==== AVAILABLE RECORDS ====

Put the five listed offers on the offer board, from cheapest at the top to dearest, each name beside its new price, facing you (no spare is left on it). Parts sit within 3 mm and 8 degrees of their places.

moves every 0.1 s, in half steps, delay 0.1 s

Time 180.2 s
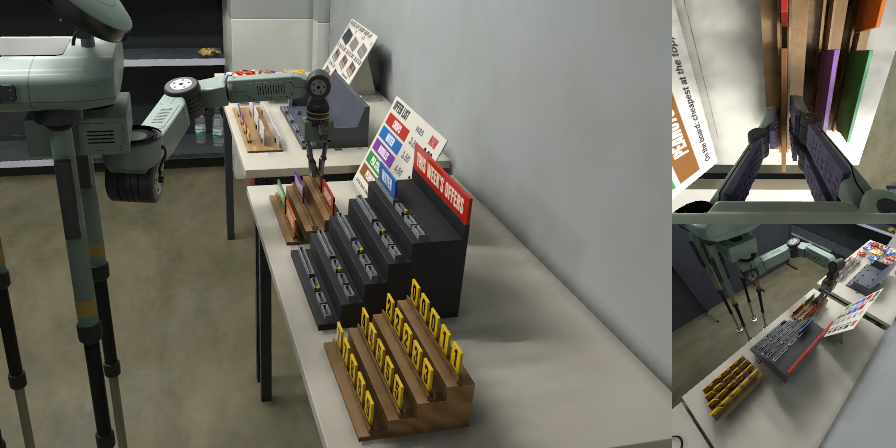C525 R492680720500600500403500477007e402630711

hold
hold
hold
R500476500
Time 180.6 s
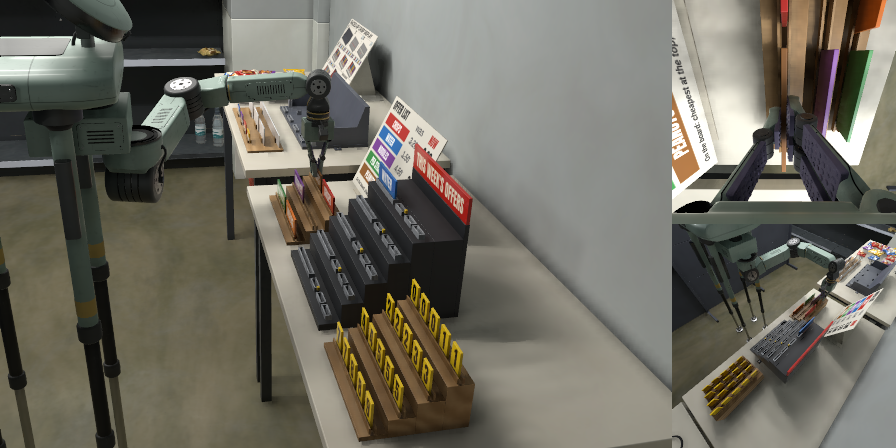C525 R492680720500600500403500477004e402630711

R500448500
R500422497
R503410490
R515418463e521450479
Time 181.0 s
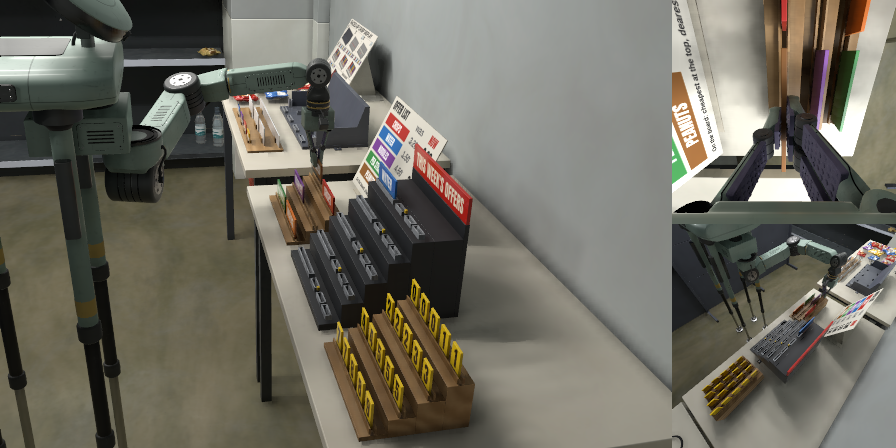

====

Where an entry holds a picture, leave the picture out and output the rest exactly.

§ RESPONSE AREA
Put the five listed offers on the offer board, from cheapest at the top to dearest, each name beside its new price, facing you (no spare is left on it). Parts sit within 3 mm and 8 degrees of their places.

moves every 0.1 s, in half steps, delay 0.1 s

Time 180.2 s
C525 R492680720500600500403500477007e402630711

hold
hold
hold
R500476500
Time 180.6 s
C525 R492680720500600500403500477004e402630711

R500448500
R500422497
R503410490
R515418463e521450479
Time 181.0 s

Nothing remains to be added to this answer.